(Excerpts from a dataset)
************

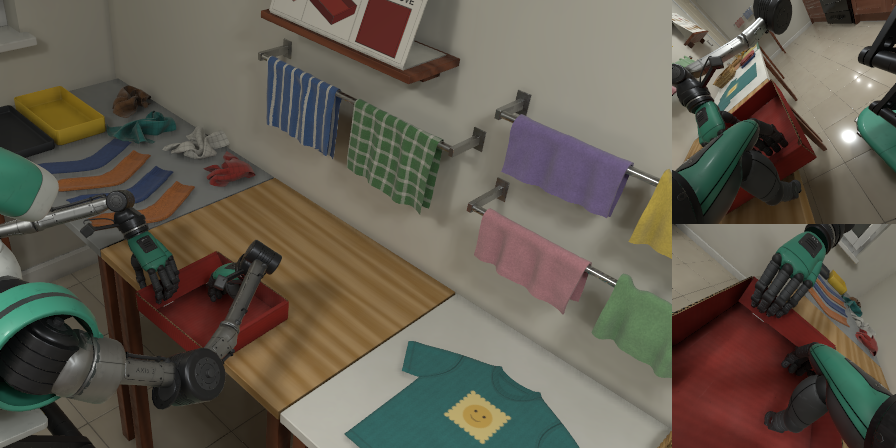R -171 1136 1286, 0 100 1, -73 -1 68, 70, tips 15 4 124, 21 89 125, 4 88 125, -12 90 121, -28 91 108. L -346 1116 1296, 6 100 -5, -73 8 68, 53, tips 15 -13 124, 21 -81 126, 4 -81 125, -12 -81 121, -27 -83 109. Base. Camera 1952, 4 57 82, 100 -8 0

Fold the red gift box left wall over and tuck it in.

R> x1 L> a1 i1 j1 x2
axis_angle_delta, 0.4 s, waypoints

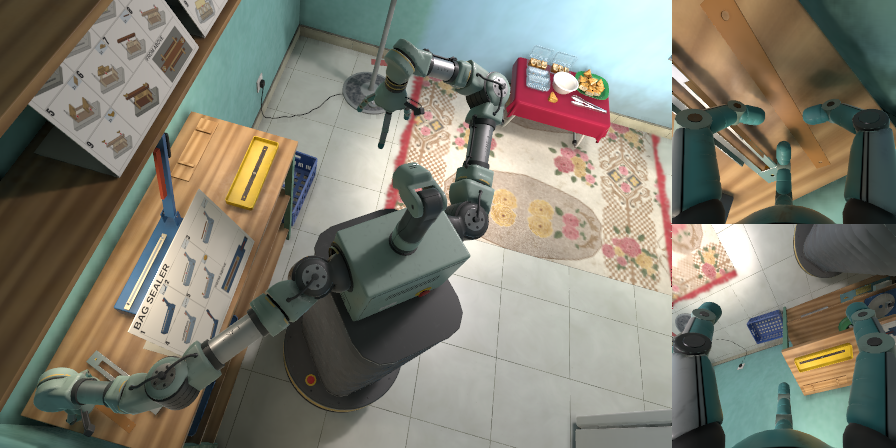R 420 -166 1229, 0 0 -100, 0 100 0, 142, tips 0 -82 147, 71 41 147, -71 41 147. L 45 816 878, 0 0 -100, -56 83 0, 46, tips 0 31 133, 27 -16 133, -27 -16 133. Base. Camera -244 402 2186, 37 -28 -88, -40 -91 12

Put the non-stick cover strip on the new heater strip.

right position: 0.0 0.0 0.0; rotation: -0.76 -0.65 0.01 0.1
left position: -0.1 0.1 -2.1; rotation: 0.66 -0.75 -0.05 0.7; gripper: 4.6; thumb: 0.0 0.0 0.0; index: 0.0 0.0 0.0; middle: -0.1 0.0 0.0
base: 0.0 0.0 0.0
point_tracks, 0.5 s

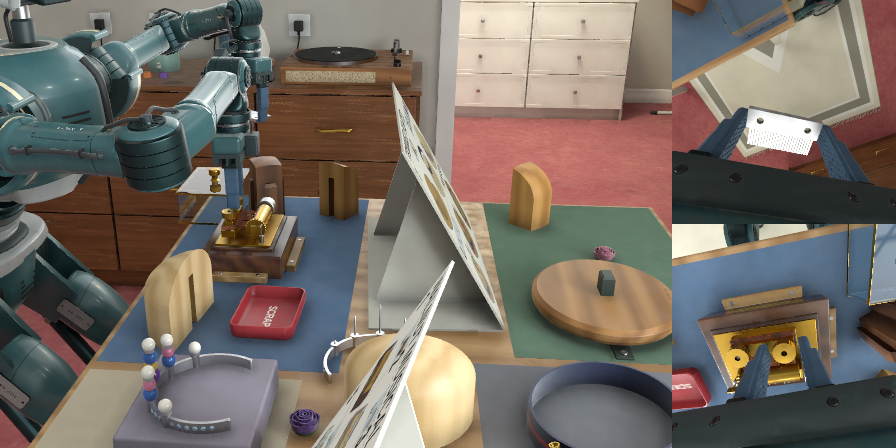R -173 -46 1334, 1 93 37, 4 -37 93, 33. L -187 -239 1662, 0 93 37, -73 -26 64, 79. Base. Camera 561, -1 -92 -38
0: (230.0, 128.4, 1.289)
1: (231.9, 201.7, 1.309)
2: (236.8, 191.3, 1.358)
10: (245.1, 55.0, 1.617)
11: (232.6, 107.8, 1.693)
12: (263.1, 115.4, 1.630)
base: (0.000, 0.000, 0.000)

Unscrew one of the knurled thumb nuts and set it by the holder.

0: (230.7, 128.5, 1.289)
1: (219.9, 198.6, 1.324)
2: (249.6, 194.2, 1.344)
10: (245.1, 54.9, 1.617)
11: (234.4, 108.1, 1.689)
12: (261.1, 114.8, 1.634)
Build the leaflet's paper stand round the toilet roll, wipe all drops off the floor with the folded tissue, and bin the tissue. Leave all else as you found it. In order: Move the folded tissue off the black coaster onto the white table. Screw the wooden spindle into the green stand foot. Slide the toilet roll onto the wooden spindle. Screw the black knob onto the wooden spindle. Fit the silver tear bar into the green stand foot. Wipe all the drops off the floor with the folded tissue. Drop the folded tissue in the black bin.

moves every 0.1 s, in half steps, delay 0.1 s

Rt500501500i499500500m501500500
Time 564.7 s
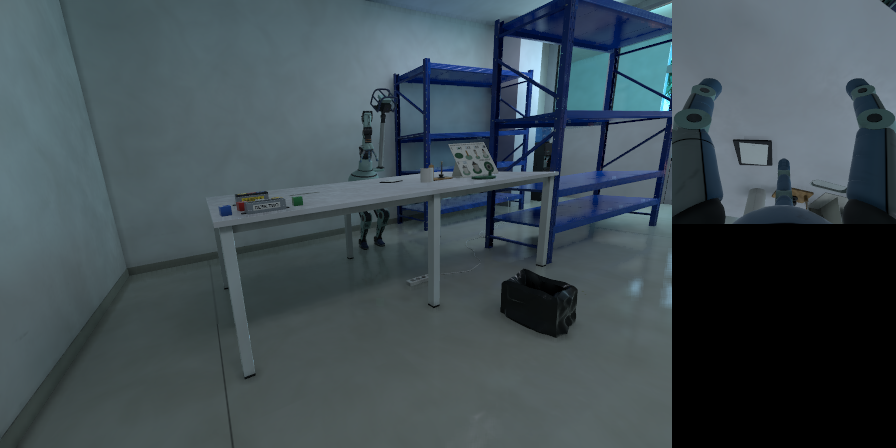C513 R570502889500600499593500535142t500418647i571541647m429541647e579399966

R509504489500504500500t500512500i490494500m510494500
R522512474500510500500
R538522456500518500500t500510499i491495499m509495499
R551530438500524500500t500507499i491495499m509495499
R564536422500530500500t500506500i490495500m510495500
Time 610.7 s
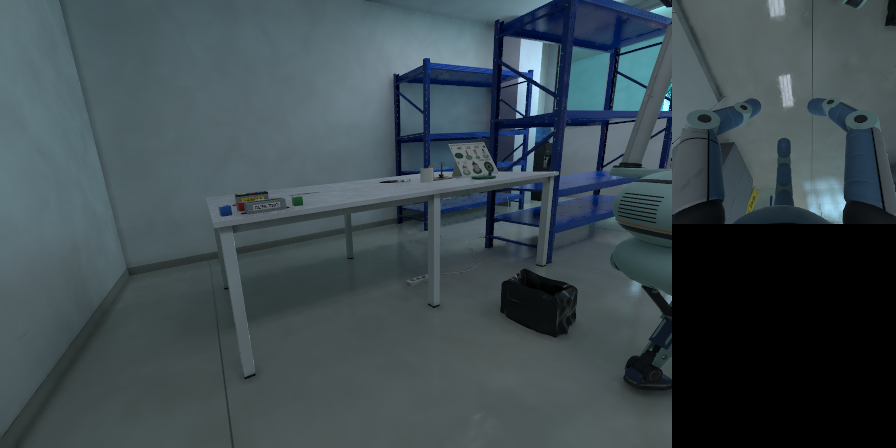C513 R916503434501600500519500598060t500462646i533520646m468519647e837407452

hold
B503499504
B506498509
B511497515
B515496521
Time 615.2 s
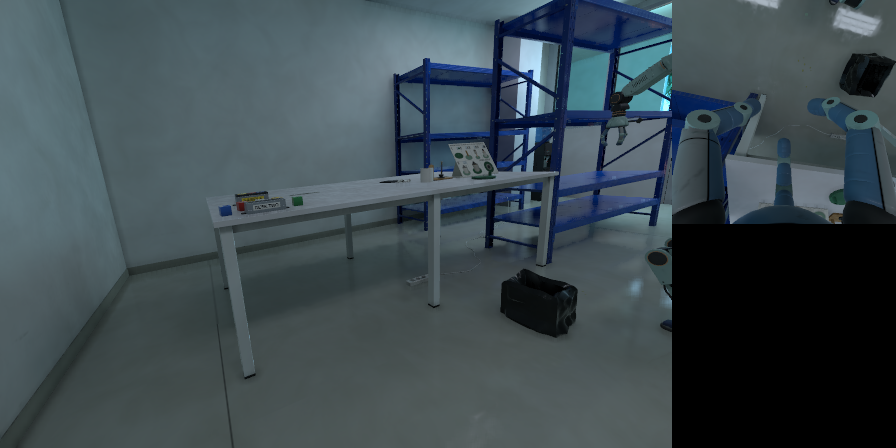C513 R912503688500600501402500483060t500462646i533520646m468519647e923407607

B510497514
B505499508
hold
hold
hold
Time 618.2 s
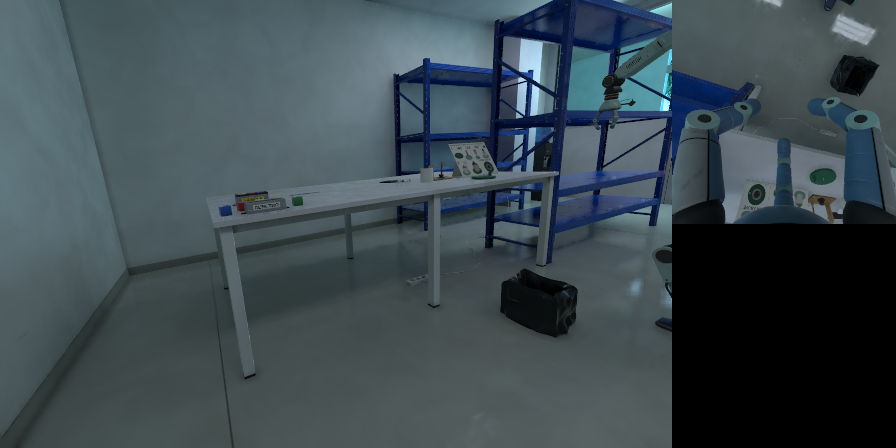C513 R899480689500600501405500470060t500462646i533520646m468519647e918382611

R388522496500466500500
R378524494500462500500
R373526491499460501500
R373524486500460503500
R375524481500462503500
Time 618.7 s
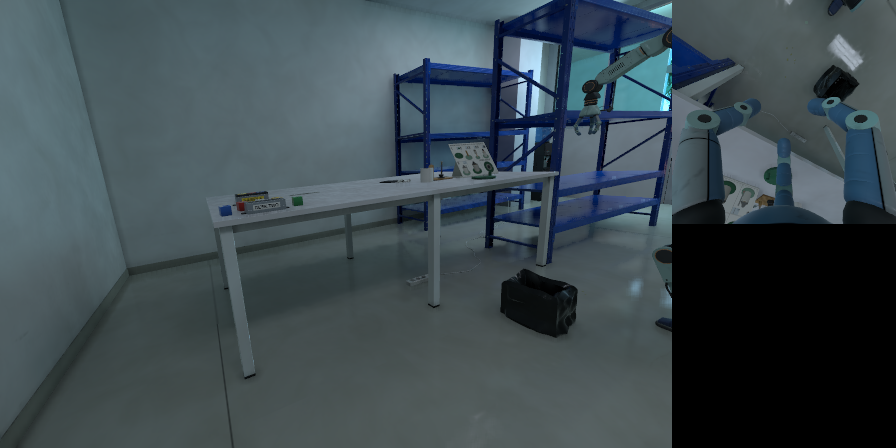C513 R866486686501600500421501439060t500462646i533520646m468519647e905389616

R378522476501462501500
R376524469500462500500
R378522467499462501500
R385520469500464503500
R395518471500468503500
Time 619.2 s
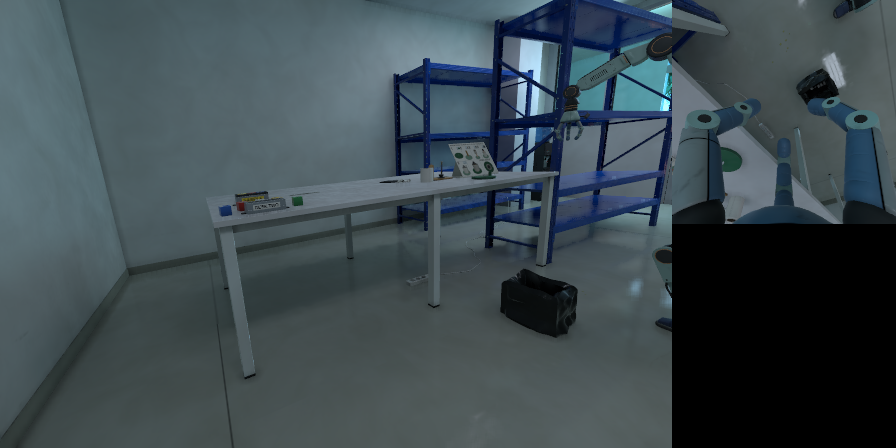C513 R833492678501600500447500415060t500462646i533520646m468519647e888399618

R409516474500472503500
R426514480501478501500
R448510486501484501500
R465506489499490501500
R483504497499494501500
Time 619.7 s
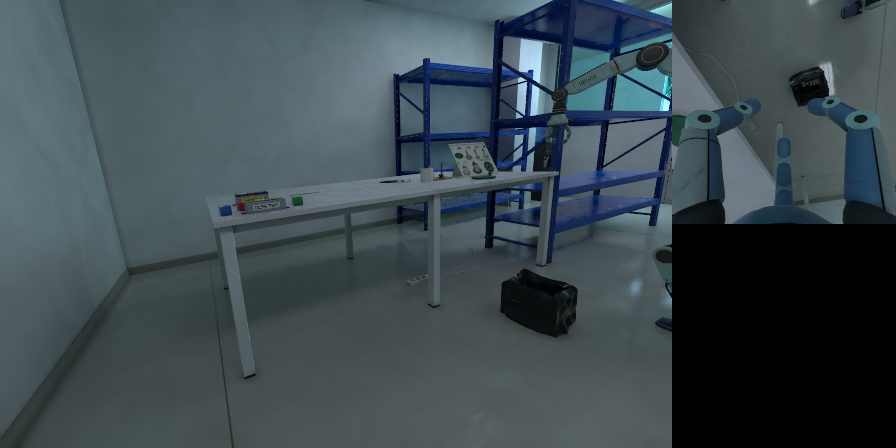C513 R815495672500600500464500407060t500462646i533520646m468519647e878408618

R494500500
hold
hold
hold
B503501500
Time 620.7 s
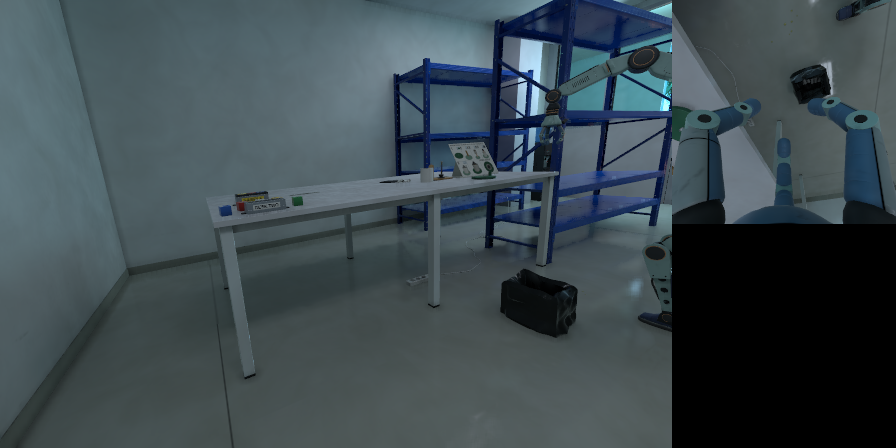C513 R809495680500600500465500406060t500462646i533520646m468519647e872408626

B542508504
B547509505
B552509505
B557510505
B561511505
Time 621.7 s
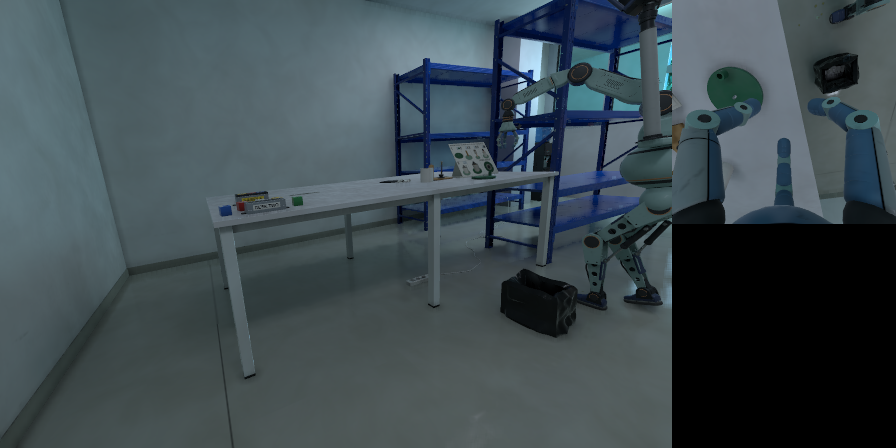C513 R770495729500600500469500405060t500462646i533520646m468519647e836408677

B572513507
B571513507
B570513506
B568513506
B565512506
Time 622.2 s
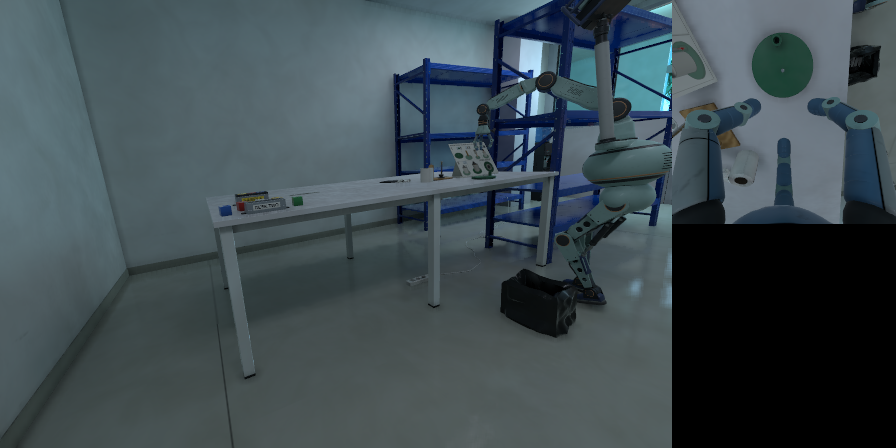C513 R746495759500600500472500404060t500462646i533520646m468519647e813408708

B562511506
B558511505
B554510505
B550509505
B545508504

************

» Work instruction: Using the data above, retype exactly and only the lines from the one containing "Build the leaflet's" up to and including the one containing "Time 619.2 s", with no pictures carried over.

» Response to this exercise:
Build the leaflet's paper stand round the toilet roll, wipe all drops off the floor with the folded tissue, and bin the tissue. Leave all else as you found it. In order: Move the folded tissue off the black coaster onto the white table. Screw the wooden spindle into the green stand foot. Slide the toilet roll onto the wooden spindle. Screw the black knob onto the wooden spindle. Fit the silver tear bar into the green stand foot. Wipe all the drops off the floor with the folded tissue. Drop the folded tissue in the black bin.

moves every 0.1 s, in half steps, delay 0.1 s

Rt500501500i499500500m501500500
Time 564.7 s
C513 R570502889500600499593500535142t500418647i571541647m429541647e579399966

R509504489500504500500t500512500i490494500m510494500
R522512474500510500500
R538522456500518500500t500510499i491495499m509495499
R551530438500524500500t500507499i491495499m509495499
R564536422500530500500t500506500i490495500m510495500
Time 610.7 s
C513 R916503434501600500519500598060t500462646i533520646m468519647e837407452

hold
B503499504
B506498509
B511497515
B515496521
Time 615.2 s
C513 R912503688500600501402500483060t500462646i533520646m468519647e923407607

B510497514
B505499508
hold
hold
hold
Time 618.2 s
C513 R899480689500600501405500470060t500462646i533520646m468519647e918382611

R388522496500466500500
R378524494500462500500
R373526491499460501500
R373524486500460503500
R375524481500462503500
Time 618.7 s
C513 R866486686501600500421501439060t500462646i533520646m468519647e905389616

R378522476501462501500
R376524469500462500500
R378522467499462501500
R385520469500464503500
R395518471500468503500
Time 619.2 s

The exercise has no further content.